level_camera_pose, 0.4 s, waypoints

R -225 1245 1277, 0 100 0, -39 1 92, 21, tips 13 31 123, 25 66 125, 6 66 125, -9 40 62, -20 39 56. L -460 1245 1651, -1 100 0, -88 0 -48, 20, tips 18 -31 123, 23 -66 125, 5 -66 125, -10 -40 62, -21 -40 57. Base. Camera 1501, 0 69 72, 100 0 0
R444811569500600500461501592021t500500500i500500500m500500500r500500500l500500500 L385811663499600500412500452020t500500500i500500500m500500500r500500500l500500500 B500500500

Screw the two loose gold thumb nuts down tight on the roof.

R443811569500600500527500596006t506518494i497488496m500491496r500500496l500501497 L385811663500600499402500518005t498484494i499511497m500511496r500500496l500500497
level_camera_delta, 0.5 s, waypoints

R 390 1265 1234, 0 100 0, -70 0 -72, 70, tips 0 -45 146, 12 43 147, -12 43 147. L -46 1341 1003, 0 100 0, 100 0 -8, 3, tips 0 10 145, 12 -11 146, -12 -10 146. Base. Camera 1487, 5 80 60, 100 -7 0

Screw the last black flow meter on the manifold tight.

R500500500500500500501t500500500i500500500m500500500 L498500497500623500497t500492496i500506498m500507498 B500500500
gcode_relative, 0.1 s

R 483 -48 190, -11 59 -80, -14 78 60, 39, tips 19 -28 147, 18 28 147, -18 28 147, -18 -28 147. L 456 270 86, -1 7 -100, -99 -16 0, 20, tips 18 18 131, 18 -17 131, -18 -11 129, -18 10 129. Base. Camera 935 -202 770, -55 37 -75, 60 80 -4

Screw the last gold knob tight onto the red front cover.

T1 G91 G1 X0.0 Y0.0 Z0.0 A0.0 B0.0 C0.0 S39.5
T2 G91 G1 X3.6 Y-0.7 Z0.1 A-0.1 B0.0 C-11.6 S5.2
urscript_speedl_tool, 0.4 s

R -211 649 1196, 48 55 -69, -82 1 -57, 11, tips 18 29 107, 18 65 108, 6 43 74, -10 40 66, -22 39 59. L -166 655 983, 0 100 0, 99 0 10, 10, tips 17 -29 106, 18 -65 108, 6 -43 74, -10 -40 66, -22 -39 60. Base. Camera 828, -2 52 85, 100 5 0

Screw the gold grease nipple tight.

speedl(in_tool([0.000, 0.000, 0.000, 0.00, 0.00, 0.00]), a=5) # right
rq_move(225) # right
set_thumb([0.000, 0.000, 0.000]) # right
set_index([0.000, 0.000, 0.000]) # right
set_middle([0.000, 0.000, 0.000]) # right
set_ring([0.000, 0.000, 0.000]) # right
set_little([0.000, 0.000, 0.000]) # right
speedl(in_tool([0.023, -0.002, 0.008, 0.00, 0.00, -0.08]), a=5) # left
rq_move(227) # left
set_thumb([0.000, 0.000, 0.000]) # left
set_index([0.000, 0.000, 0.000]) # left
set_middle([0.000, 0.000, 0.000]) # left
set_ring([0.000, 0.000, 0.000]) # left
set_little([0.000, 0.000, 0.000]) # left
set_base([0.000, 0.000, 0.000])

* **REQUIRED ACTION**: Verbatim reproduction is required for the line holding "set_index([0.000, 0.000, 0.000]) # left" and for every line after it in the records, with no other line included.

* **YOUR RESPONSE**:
set_index([0.000, 0.000, 0.000]) # left
set_middle([0.000, 0.000, 0.000]) # left
set_ring([0.000, 0.000, 0.000]) # left
set_little([0.000, 0.000, 0.000]) # left
set_base([0.000, 0.000, 0.000])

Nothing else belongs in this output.